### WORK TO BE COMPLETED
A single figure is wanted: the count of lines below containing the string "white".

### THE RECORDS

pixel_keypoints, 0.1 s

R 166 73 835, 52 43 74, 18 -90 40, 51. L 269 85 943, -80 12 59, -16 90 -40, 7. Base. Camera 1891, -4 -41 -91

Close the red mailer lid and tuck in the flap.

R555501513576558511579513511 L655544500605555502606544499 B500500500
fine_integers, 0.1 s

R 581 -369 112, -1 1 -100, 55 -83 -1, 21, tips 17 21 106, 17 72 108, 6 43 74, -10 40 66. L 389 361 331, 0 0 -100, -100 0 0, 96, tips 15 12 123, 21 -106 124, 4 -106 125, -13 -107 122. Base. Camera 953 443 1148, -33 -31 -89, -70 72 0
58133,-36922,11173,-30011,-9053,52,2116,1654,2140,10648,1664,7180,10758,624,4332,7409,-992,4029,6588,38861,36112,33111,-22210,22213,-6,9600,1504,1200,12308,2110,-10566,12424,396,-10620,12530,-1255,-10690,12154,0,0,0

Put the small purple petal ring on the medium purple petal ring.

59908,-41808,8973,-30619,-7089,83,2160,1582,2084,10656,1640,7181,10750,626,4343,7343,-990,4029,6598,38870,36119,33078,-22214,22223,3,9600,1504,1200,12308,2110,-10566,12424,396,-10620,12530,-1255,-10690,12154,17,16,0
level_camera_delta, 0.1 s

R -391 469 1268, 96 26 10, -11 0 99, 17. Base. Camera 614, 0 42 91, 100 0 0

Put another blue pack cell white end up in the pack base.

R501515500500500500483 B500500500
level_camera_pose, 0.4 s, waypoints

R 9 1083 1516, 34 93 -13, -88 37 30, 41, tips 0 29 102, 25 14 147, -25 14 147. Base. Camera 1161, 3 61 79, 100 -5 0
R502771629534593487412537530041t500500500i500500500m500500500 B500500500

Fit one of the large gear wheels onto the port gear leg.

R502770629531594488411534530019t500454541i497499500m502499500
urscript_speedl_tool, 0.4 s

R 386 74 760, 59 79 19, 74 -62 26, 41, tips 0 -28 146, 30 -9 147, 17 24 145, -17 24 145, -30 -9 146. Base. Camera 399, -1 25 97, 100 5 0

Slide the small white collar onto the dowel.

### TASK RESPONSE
2